Saw kid strike out so hard with a girl on the train. In the course of the ten minutes he spent talking entirely about himself, he covered:
- bragging about how many trumpets he had
- ranking the trumpets
- naming the trumpets "Really Good Trumpet, Also Really Good Trumpet [thoughtful pause] Okay Trumpet, and Really Bad Trumpet" "Oh, when you said you named them I thought you meant like, name names." *aghast* "What? No way, never." Because, you know, that would be weird.
- bragging about winning a Napoleon Dynamite dance competition
- failing to remember the name of the movie Napoleon Dynamite
- bragging about how many points he earned for his house (she doesn't care about points, dude, she goes to Perth Modern not Hogwarts).

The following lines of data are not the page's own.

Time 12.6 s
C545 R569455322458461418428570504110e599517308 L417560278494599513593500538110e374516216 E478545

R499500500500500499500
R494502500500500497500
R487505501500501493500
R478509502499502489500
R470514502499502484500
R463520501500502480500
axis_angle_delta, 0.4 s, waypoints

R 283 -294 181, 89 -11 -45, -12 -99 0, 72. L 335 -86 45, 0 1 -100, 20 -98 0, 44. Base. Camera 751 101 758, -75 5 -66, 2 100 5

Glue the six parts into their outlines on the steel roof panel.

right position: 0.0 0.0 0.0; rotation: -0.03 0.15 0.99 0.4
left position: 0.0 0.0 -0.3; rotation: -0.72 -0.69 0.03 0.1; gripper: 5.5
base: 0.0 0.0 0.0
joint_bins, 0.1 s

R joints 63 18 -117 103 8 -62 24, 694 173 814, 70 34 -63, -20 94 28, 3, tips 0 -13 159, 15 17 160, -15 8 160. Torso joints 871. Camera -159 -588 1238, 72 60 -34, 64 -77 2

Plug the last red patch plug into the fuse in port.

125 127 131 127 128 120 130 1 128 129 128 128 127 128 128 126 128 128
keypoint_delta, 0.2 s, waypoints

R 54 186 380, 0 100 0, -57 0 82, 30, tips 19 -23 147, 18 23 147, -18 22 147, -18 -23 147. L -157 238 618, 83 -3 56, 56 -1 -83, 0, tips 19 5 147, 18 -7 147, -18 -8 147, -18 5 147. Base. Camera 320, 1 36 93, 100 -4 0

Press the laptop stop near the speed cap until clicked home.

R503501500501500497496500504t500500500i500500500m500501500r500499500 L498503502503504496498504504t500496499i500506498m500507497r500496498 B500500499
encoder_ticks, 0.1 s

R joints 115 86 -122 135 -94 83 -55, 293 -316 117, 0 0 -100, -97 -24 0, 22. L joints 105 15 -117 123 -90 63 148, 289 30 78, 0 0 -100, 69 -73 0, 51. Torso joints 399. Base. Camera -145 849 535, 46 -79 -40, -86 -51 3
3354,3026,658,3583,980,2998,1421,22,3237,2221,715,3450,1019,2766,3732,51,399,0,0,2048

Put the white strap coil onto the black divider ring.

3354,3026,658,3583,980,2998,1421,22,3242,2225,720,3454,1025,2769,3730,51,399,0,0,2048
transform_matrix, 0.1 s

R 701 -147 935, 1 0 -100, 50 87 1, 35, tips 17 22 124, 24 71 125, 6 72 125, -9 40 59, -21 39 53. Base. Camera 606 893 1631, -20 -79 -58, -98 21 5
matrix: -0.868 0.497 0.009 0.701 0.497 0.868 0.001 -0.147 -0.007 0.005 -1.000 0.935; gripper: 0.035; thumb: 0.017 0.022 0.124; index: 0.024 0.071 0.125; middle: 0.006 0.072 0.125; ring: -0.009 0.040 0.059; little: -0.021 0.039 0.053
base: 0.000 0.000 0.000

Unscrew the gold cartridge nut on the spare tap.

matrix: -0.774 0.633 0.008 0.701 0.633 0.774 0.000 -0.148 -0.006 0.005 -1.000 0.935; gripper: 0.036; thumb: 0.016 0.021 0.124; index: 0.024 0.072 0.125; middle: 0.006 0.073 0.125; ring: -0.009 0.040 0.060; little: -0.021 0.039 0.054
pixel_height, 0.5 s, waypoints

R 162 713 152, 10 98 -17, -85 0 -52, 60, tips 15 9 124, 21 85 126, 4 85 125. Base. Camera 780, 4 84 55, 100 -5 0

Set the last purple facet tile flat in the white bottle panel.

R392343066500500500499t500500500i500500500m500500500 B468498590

- explaining in detail how the points system works and how his house won once by a lot
- talked about what animes he wanted to watch but hadn't that were on his "bucket list". THAT'S NOT WHAT A BUCKET LIST IS.
She was sitting there, with her finger marking her place in her book that she was reading when he sat himself down, hoping so obviously she could go back to reading it.
Oh and he had that lisp where you can't pronounce 'r' so go back and read the above again with that in mind. Twumpet.
I tried to play one of these bastard French Horns for about two weeks when I was in primary school. Couldn't do it, I didn't realise that giving them names is apparently the key to unlocking their power.